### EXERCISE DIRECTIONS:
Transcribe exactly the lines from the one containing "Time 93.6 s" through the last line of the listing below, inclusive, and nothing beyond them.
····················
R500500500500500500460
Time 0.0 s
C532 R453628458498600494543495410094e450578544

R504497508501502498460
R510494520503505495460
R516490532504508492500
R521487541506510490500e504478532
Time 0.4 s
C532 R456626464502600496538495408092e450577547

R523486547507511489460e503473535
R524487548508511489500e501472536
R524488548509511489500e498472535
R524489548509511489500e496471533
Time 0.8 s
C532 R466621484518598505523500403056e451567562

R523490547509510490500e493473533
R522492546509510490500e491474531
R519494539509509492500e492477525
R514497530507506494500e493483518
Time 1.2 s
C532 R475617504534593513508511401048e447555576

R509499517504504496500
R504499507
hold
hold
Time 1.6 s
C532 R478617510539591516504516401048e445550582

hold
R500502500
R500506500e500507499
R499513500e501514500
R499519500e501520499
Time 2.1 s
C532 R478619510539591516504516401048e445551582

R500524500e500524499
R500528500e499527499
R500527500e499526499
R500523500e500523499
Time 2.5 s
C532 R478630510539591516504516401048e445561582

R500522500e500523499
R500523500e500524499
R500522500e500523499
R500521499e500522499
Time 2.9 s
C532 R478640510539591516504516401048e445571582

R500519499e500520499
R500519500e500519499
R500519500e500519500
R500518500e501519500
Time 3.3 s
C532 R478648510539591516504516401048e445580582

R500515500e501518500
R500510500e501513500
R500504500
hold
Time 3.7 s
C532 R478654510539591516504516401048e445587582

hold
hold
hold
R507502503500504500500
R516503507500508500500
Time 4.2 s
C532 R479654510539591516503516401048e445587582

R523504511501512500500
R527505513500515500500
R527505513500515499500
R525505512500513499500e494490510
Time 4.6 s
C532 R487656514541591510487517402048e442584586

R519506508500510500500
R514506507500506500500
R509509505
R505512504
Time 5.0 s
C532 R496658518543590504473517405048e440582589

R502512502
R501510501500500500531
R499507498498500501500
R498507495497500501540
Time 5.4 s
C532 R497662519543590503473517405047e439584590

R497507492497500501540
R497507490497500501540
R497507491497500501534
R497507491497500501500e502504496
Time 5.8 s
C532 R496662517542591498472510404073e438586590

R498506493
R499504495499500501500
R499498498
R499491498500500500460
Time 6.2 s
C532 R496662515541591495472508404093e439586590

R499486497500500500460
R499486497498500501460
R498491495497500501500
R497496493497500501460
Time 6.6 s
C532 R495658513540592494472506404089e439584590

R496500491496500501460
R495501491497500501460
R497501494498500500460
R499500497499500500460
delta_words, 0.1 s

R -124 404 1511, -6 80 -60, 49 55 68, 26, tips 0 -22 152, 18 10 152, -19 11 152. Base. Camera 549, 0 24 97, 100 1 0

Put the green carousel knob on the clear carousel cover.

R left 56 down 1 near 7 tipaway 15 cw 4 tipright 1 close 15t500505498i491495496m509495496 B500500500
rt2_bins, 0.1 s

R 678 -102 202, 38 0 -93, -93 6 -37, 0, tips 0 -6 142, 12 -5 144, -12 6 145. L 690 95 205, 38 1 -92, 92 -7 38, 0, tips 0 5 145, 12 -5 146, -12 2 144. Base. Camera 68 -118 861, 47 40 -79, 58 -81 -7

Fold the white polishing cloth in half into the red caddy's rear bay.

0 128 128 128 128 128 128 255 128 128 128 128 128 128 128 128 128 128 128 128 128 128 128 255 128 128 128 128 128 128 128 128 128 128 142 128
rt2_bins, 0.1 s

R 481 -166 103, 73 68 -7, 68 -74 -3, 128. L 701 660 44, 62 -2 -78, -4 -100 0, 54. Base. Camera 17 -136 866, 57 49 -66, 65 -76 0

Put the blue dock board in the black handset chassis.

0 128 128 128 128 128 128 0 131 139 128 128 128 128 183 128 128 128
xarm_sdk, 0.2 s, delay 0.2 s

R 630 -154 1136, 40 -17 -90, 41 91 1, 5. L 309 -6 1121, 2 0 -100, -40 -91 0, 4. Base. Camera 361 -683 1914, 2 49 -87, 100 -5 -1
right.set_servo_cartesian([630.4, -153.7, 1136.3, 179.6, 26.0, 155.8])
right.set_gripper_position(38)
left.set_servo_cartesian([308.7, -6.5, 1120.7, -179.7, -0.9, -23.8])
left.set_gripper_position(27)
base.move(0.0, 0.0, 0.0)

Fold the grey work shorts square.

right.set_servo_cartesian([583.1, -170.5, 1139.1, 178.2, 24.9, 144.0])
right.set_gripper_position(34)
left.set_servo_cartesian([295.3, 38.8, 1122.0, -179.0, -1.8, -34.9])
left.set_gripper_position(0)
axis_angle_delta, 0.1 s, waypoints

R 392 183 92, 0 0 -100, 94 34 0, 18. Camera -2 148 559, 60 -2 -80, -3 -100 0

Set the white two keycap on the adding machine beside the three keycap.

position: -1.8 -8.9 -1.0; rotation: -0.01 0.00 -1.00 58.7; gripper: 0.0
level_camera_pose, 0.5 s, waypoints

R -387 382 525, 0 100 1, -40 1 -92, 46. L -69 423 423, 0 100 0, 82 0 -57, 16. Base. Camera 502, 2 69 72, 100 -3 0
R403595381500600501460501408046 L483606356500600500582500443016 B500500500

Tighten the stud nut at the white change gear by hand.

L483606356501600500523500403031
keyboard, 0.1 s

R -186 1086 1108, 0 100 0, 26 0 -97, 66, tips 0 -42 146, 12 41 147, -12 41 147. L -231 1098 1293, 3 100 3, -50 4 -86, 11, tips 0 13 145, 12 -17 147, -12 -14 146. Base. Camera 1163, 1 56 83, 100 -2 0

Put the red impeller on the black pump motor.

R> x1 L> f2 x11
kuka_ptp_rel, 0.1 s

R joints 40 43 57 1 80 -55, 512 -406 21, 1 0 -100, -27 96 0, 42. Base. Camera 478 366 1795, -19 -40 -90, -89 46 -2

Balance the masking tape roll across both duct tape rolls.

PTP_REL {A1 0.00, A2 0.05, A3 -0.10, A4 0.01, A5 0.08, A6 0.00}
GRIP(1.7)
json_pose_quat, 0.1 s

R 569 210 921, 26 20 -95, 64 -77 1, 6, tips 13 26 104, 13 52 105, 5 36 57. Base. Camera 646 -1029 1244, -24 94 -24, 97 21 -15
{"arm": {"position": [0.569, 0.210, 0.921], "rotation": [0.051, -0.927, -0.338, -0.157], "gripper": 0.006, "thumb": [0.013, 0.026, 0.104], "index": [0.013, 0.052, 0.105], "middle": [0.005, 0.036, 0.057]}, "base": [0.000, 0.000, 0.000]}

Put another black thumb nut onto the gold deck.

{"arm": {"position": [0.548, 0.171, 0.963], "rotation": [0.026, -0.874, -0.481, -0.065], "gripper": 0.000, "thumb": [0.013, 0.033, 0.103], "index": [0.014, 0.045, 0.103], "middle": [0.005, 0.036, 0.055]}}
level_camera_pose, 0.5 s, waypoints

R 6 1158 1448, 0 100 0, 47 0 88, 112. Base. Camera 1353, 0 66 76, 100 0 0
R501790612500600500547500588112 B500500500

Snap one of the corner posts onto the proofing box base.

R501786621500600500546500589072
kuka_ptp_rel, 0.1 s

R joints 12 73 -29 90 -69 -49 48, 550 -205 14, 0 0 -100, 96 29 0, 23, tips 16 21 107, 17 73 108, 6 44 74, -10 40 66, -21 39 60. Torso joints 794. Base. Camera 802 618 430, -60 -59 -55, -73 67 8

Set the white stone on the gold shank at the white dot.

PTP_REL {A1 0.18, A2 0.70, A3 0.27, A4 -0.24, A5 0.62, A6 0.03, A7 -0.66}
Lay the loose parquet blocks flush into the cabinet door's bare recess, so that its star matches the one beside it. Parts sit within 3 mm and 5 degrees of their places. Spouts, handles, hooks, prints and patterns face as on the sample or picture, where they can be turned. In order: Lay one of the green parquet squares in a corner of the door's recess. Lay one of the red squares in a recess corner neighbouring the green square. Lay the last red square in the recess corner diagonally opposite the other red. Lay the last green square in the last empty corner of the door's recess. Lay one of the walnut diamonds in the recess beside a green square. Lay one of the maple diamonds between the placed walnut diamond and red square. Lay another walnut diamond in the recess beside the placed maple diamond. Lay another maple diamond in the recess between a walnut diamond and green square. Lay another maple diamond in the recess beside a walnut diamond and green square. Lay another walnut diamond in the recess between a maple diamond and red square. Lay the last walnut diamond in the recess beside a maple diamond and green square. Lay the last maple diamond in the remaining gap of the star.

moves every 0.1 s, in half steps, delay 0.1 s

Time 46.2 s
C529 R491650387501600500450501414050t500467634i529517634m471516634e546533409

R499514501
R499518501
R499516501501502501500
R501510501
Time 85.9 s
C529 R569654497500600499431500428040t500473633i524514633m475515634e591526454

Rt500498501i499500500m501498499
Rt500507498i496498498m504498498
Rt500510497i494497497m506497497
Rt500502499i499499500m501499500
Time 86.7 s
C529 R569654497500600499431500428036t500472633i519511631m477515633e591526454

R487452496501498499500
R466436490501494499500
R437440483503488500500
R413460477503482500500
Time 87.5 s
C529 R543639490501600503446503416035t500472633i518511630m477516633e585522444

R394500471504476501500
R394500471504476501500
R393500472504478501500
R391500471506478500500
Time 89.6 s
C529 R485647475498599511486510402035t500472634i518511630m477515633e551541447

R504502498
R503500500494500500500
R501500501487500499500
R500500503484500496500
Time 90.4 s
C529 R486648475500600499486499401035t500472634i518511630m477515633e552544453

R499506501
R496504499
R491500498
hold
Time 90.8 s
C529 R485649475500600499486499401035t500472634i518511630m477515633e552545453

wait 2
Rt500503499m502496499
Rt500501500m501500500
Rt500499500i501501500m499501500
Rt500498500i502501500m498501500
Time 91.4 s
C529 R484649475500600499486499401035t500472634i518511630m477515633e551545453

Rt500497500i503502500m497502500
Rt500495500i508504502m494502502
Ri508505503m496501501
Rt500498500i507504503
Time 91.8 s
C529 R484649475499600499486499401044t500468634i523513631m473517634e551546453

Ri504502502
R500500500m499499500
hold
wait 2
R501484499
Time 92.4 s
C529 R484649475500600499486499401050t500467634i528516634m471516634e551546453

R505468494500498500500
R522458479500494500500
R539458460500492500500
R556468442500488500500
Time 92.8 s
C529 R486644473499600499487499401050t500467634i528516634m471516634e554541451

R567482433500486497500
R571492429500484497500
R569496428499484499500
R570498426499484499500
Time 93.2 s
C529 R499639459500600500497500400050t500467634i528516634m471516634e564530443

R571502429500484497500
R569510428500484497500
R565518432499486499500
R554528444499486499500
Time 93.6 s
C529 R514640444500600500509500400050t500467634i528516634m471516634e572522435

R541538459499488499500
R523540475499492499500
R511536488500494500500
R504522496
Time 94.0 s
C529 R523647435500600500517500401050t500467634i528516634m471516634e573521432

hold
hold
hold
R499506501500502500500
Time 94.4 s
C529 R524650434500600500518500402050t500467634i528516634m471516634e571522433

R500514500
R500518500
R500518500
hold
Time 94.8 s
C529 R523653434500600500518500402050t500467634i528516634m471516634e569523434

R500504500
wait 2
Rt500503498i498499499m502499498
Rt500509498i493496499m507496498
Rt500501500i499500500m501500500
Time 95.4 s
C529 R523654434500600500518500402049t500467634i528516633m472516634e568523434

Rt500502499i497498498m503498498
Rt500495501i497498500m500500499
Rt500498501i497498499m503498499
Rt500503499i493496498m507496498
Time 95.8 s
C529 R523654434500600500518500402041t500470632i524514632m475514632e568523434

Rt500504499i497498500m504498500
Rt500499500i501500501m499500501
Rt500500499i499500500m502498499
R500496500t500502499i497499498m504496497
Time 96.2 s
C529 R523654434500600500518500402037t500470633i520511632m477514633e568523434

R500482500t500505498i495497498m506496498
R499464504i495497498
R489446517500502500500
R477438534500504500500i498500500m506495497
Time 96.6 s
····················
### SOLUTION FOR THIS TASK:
Time 93.6 s
C529 R514640444500600500509500400050t500467634i528516634m471516634e572522435

R541538459499488499500
R523540475499492499500
R511536488500494500500
R504522496
Time 94.0 s
C529 R523647435500600500517500401050t500467634i528516634m471516634e573521432

hold
hold
hold
R499506501500502500500
Time 94.4 s
C529 R524650434500600500518500402050t500467634i528516634m471516634e571522433

R500514500
R500518500
R500518500
hold
Time 94.8 s
C529 R523653434500600500518500402050t500467634i528516634m471516634e569523434

R500504500
wait 2
Rt500503498i498499499m502499498
Rt500509498i493496499m507496498
Rt500501500i499500500m501500500
Time 95.4 s
C529 R523654434500600500518500402049t500467634i528516633m472516634e568523434

Rt500502499i497498498m503498498
Rt500495501i497498500m500500499
Rt500498501i497498499m503498499
Rt500503499i493496498m507496498
Time 95.8 s
C529 R523654434500600500518500402041t500470632i524514632m475514632e568523434

Rt500504499i497498500m504498500
Rt500499500i501500501m499500501
Rt500500499i499500500m502498499
R500496500t500502499i497499498m504496497
Time 96.2 s
C529 R523654434500600500518500402037t500470633i520511632m477514633e568523434

R500482500t500505498i495497498m506496498
R499464504i495497498
R489446517500502500500
R477438534500504500500i498500500m506495497
Time 96.6 s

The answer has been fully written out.